ABE gets ready for his final dive. Line tenders (clockwise from right): Al Duester, Tim Shank, Jim Dorrance, Sean Sylva, and Andy Billings. Image courtesy of INSPIRE: Chile Margin 2010. Download image (jpg, 98 KB).

Someone suggested that ABE might have gone under an overhang or into a hole. He might not be able to hear us where he was. If he were stuck, but still trying to complete his mission, a timer would run out and his programming would tell him to back out. When that happened, he would be able to hear us again, and we would be able to hear him. This has actually happened several times before, and ABE got out of the mess. But there was always some acoustic contact. The Melville stayed in the area longer than that timer, and still ABE didn't show.

We eventually had to move to another site to do a conductivity, temperature, depth (CTD) cast, but we stayed nearby. We could still hear the transponder net in case ABE started using it again.

When all else fails, ABE has another timer with its own batteries that will release the weights about an hour after he should have finished his mission. After that, it normally takes 2 to 3 hours for ABE to surface. During that time, he drifts with the currents. We had a pretty good idea of what these were from Dive 221 the night before. We expected ABE might drift as much as 1,400 meters (4,593 feet) northeast from the point where he left bottom.

ABE has a powerful VHF radio beacon. Once he is on the surface, the ship can use a directional antenna to home in and find him. We listened to our own radio in the lab, and we listened on the bridge, but all we heard was static. ABE was lost.

We check all of these emergency systems before every dive. Each system was working when we put ABE in the water. The descent was uneventful, and the acoustic tracking was working well. ABE was pinging the LBL net, the net was answering, and we could hear it all . . . right up to the point where we couldn't hear anything.

Right now we believe the best explanation is a catastrophic failure. All of ABE's independent emergency systems failed at the same time, which is nearly impossible unless something very bad happened to the entire system at once.

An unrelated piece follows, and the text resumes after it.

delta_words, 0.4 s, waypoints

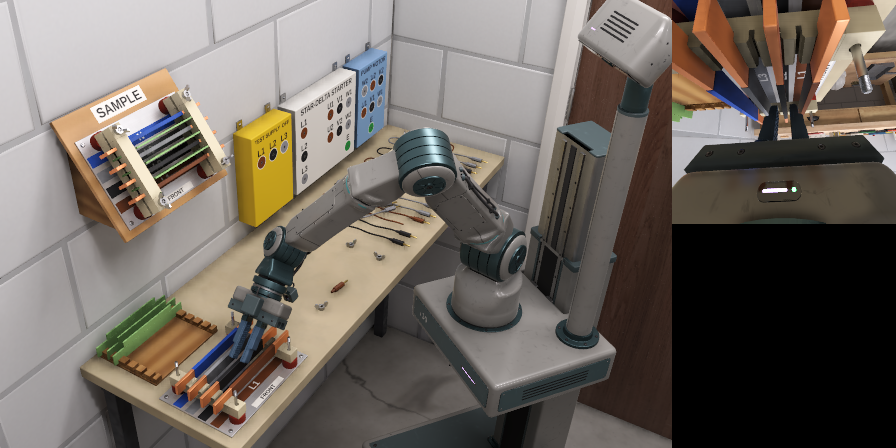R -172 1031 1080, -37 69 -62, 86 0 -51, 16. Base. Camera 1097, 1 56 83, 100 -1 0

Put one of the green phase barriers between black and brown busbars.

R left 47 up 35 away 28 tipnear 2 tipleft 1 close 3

One of the glass balls imploding would be something very bad. A single 17-inch sphere releases almost a megajoule of energy when it implodes at 3,000 m (9,843 ft): ABE had six of those, plus one 12-inch sphere and three 10-inch spheres. If any one of them went, it would have likely caused sympathetic implosions in all the others. The total energy released would have been more than three sticks of dynamite.

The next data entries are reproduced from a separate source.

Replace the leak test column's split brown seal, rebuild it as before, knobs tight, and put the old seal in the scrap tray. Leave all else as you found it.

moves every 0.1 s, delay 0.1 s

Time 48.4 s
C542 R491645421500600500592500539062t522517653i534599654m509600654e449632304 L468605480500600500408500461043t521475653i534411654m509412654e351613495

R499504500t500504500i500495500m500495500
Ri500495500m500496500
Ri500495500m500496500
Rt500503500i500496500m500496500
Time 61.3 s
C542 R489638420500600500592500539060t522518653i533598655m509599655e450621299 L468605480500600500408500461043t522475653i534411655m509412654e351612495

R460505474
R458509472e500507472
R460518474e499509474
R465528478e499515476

ABE's empty cradle on the starboard deck of the Melville.

ABE's empty cradle on the starboard deck of the Melville. Image courtesy of INSPIRE: Chile Margin 2010. Download image (jpg, 66 KB).

The only problem with this theory is that we didn't hear anything, even on the acoustic tracking system. If a something implodes and releases that much energy, people hear and feel it through the hull of the ship. While we think that this is the most likely explanation, it is hard for any of us to believe we somehow missed hearing it.

ABE played a pioneering role in the development of autonomous underwater vehicles, and in their use for ocean exploration. ABE was the first autonomous robot to make detailed maps of the mid-ocean ridge, and the first to locate new hydrothermal vent sites on the seafloor. ABE was one of the few autonomous underwater vehicles (AUVs) operating in the field with the capability to hover or reverse direction. He operated more like a helicopter than a torpedo, and this allowed him to follow the bottom closely, providing valuable data for deep submergence science.

Epitaph:

Under the wide and restless sea, Lies my grave, now let me be; Glad did I work and now I rest, Now by deadlines no longer stressed. And I lay me down with a will.
This be the verse you grave for me; "Here lies ABE where it longed to be; Home is the sailor, home to the sea, Here it rests, now let it be."

— Al Bradley (after Robert Louis Stevenson)

On his 221st dive, ABE collected compelling evidence of hydrothermal activity in the area we were surveying. We can only guess at what he found on his last dive.

We take a risk every time we put an AUV in the ocean, and we always hope that it will come back. In the end, we've lost a member of our team, but I like to think that ABE is happy when he's down deep.